Accept that you took Ghana’s silence for approval. You thought we were quiet because we were content. No. We were watching. And now we have spoken.

And if you still need further confirmation that your regime was corrupt beyond measure, just observe the aftermath: the NDC’s Operation Recover All Loot (ORAL). It is not just a political statement. It is a criminal audit. A declaration that your era left behind a trail of theft so visible, so audacious, that a whole government has to now organize its priorities around retrieving what you illegally stashed. ORAL is not an NDC agenda. It is your legacy, staring back at you with handcuffs in its eyes.

So, as a minority of 88, this is your moment of redefinition. Be the conscience you once promised to be. Be the brake pedal to majority excess, not the jester in opposition.

Ghanaians don’t need noise. We need scrutiny. We don’t need headlines. We need help. We don’t need slogans. We need substance.

End the camps. End the infighting. End the internal sabotage. You are bleeding. The NPP is weary. And your moral rehabilitation must begin now.

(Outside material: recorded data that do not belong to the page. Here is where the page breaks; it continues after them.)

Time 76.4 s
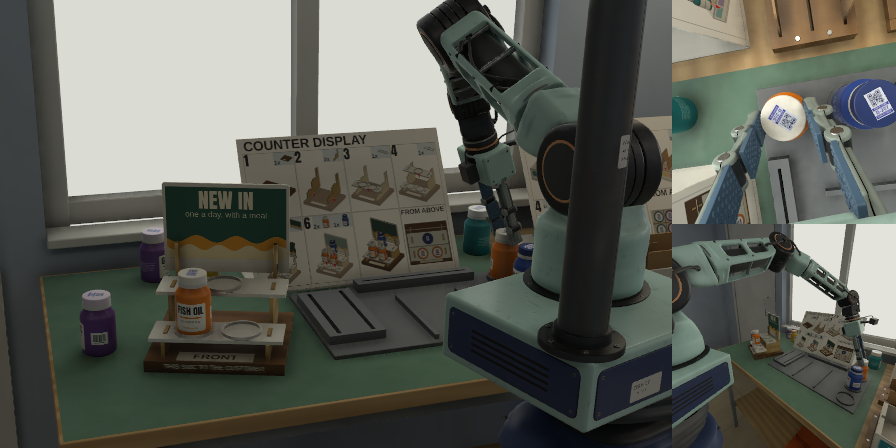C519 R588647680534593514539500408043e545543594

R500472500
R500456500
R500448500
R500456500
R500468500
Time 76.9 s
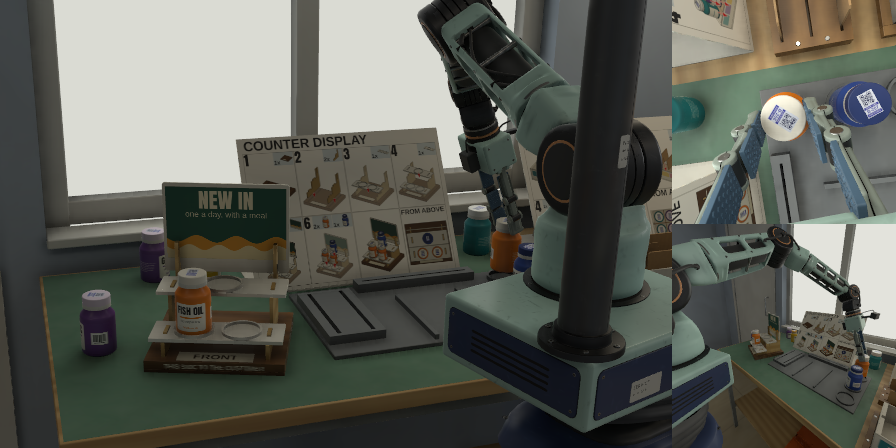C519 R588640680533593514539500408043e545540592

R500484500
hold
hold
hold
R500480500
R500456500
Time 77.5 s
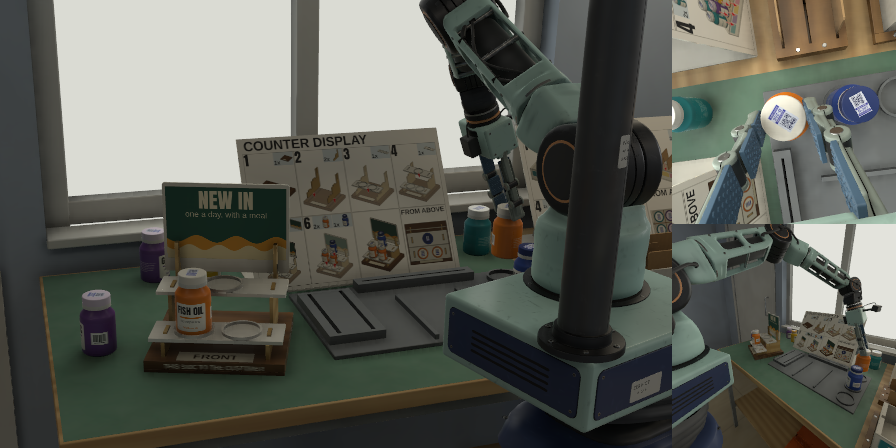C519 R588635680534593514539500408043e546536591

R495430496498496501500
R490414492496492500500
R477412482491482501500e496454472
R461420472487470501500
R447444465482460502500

A meaningful Minority doesn’t just oppose. It proposes. It doesn’t grandstand. It guards the republic. It doesn’t parade. It protects.

Ghana is not asking for angels. It is asking for honesty.

Start with this truth. You failed.
And if you can fail forward, if you can become the generation of NPP patriots that learned, evolved, and reemerged humble, you may just earn your place back at the table someday.

But until then, dear Minority:

Wɔn shout. Reflect.
The late Jandam is dead. Sober up.
And stop the Ahomasuo 24/7.
Support the 24-hour economy so we may all work, earn, and thrive together.
Above all, remember how you got here.

Because if you dont, Ghanaians won’t just write you off. We’ll rewrite you out.